As mentioned in our study, Ali and Raafat showed that the incidence of BC in females with ACR-D (13.7%) was the highest followed by that in females with ACR-C (3.3%), ACR-B (2.7%), and ACR-A (2.2%).^[12]

It was demonstrated by Ahmadinjad et al. that BC growth was more likely to occur in breasts with high densities, more than in breasts with low densities (p=0.007).^[18]

Contrary to our findings, Ahmed et al. reported no relation between BC and breast density in a study conducted on a total of 40 females who were radiologically and histopathologically diagnosed with BC. The authors found that the percentage of cases with BC was the highest among females with intermediate breast density (ACR-B), then increased with ACR-C and ACR-A, respectively, suggesting that dense breast tissue should not be regarded as a risk factor for BC.^[13]

Also, Kamal et al. studied the role of breast density as one of the BC risk factors in accordance with menopausal status. In contrast to our findings, they reported that in premenopausal women, breast density was insignificantly related to BC, whereas breast density showed an inverse significant relationship to BC in postmenopausal women. After a logistic regression analysis, Kamal et al. found that decreased breast density is a significant independent predisposing factor for BC (p=0.009).^[19]

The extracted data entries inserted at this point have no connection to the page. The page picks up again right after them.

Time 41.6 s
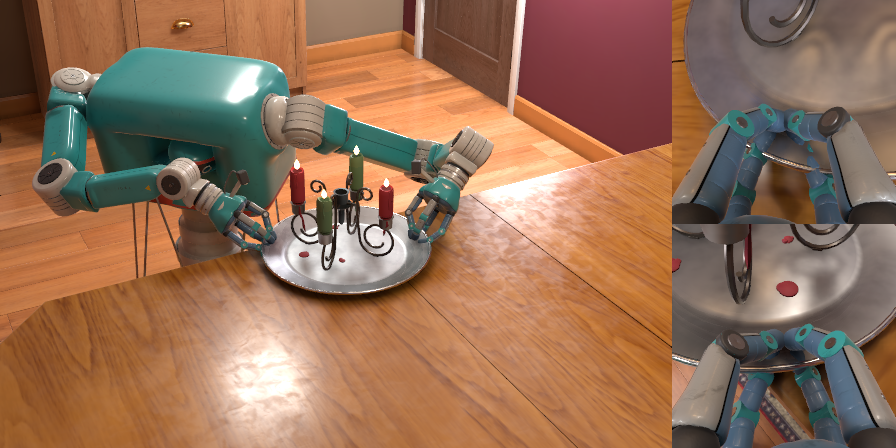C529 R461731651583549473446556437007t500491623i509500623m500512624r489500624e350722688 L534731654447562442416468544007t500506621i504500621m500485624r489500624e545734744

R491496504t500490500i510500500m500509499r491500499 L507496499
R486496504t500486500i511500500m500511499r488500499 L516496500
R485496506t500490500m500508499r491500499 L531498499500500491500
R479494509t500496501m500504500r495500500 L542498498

This discrepancy may be related to some factors, including variations in the breast density assessment technique, adjustments made during the analyses, and, to some extent, variations in the demographics of the population being studied, such as menopausal status, ethnicity, and lifestyle variations; however, these reasons are still debatable.

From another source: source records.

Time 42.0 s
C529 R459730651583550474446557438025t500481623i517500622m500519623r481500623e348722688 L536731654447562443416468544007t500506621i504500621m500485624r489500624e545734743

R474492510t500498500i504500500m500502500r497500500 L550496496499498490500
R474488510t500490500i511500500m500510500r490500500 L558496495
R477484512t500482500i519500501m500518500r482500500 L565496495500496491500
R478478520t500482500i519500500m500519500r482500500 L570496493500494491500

The fact that our study is prospective in design and conducted at one of the largest Egyptian centers for BC screening strengthens our work. However, our study is limited by the relatively small sample size from a single Egyptian center, accordingly, a larger multicentric study is needed to be more representative of the Egyptian female population. Additionally, the study sample was not evenly distributed throughout the ACR and age groups, which might have skewed the findings. Furthermore, the study did not include other parameters that are proposed to be linked to an increased risk of breast density and BC in the past, such as parity, menopausal status, and hormonal use.

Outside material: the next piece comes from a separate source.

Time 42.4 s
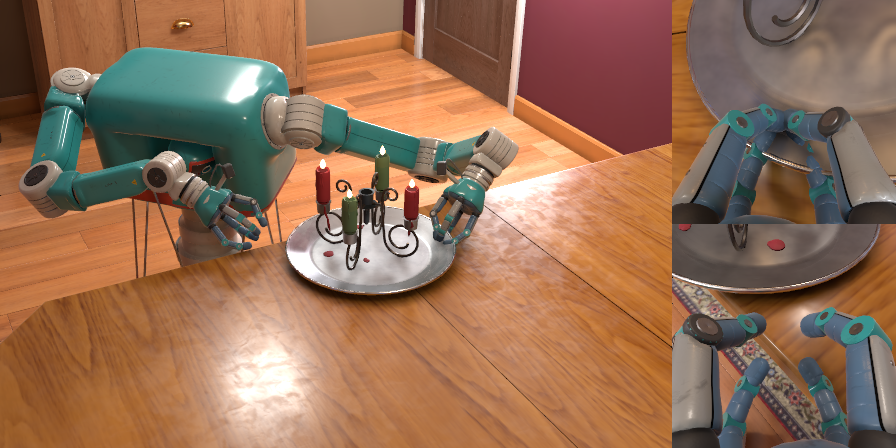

We acknowledge that these factors should be included in future research. Finally, we did not report the clinical-histopathological data as it was away from our aim.

Among Egyptian females, the incidence of BC is 10.3%. Females with extremely dense breasts (ACR-D) are more susceptible to developing BC. Overall, our data showed that the greater the breast density, the higher the incidence of BC, and affirmed that breast density is a risk factor for BC development. We recommended a nationwide comprehensive program for BC screening in the whole of Egypt not only for the major government and private hospitals and in screening programs, but breast density estimation should also be considered as a tool in BC prediction.

None.

Available on request.

All authors have approved the manuscript for submission.

None.

M.R.H.S.: conceptualization, methodology, data collection, data analysis, manuscript writing; N.A.T.C.: methodology, data collection, data analysis, manuscript writing; A.A.B.M.: data collection, data analysis, manuscript writing; G.E.E.Y.: methodology, data collection, manuscript.

The study took place at Ain Shams University Hospital and Private Centre in the period from December 2020 to December 2021 after obtaining the preliminary approval of the study protocol and the completion of case collection. The study outcomes were approved by the local Ethics Committee with code FMASU M D 236/2020.